‘The Peanut Butter Falcon’ Directors Interview: How a great film was made from scratch

There are some stories that simply need to be told. Movies that are required to find the light of day. There’s no true financial push; just an obligation to a certain group of people and a moral that the world must know.

When it came to the writing/directing team of Tyler Nilson and Michael Schwartz, the world needed to see The Peanut Butter Falcon. No matter how long it took, it needed to happen. When I spoke to them about the new film starring Shia Labeouf and Dakota Johnson along with the screen debut of Zak Gottsagen, you could tell it was the purest form of a labor of love.

The film is centered around Gottsagen’s Zak, who has Down’s Syndrome and forms an unlikely friendship and bond with Labeouf’s Tyler, a drifter who helps the young man get to a wrestling school down south. Gottsagen has the disability in real life, but never let it stop him from achieving his dream of being a movie star.

“Zak will say he’s been studying acting his whole life. He studied it in high school and college. We met him in a camp for people with disabilities who were making films. He really wanted to be a movie star,” Schwartz said. “We told him there wasn’t a lot of opportunity for people with Down’s Syndrome to star in movies, so he said, ‘let’s do it together.'”

The actor pulled off his dream in his first try, and the role is the type of performance that transcends the entire film. I am talking about pushing other actors to give their best, be their best, and make the best movie. Gottsagen had the skill set and didn’t just fall into it, according to Nilson. In a film also starring Bruce Dern and John Hawkes, he needed to be on his A-game, but it was the attentiveness shown that set Gottsagen apart.

“He (Zack) is going up against legendary actors, but he’s listening, responding, and staying present all the time,” Nilson said.

Scoring Labeouf for their film was the equivalent of a dream for the pair, in large part because of his commitment to the role. “We’d never thought in our wildest dreams that we would have the caliber of actor that is Shia Labeouf,” Schwartz noted. “We thought we were going to make it for $20-30,000 dollars with Tyler and I working the camera and editing, and we’d get some friends to help put.
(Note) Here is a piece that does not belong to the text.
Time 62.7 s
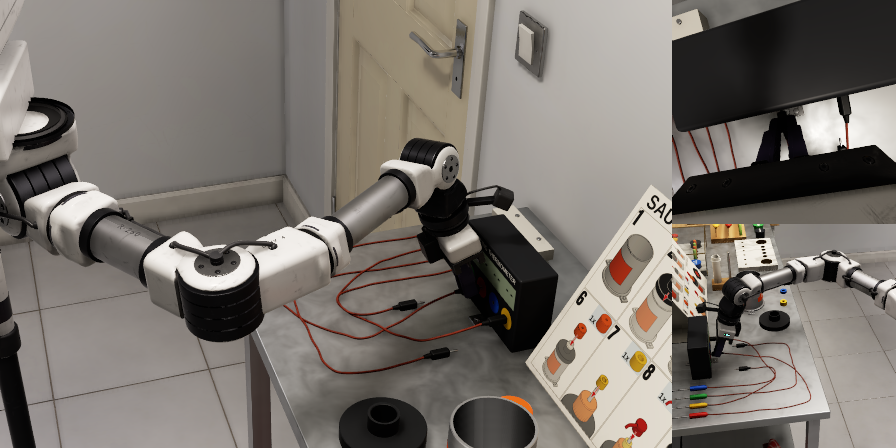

But then it just grew, and we did get our first choices. Shia has always been one of my favorite actors.”

While most actors take a role, performing to the best of their ability and then leaving it, Shia goes the extra mile. “He cares and he means it. He wants a pound of flesh in a role, leaving something there. It’s a cathartic release for him,” Nilson said. “Shia wants to do that. Commitment is uncommon to say when it comes to giving 100%. Mike and I committed 100% to making it. Zak and Shia committed 100% to it.”

The film started with Shia and Zak trading scenes, and then the rest of the cast came on, saw what they were doing, and decided to give it all. “Bruce referring to it as pushing the raft,” Schwartz recalled.

The Peanut Butter Falcon was a car made of assorted parts, and the filmmakers compared the process to a popular cooking show. “Do you know the show, Chopped? Where you are given a list of ingredients and you must make a fantastic meal? We knew we had Zak, and that Tyler grew up on the outer banks around crabbing and had friends with boats, so we could shoot a lot of those scenes for free. We then went to the library and checked out books about making a screenplay,” Schwartz said.

It was the unity on the film that made it possible to become a real thing, according to Nilson. “We were making small stuff and hadn’t thought about diving in, but when people started coming together in an unlikely way, it started to come together,” Nilson noted.

Down’s Syndrome was already connected directly to their lives. “One of our best friends has Down’s Syndrome. One of the scenes in the film, Zak’s character tells Shia’s character that he has Down’s Syndrome, and Zack did that with us in real life.”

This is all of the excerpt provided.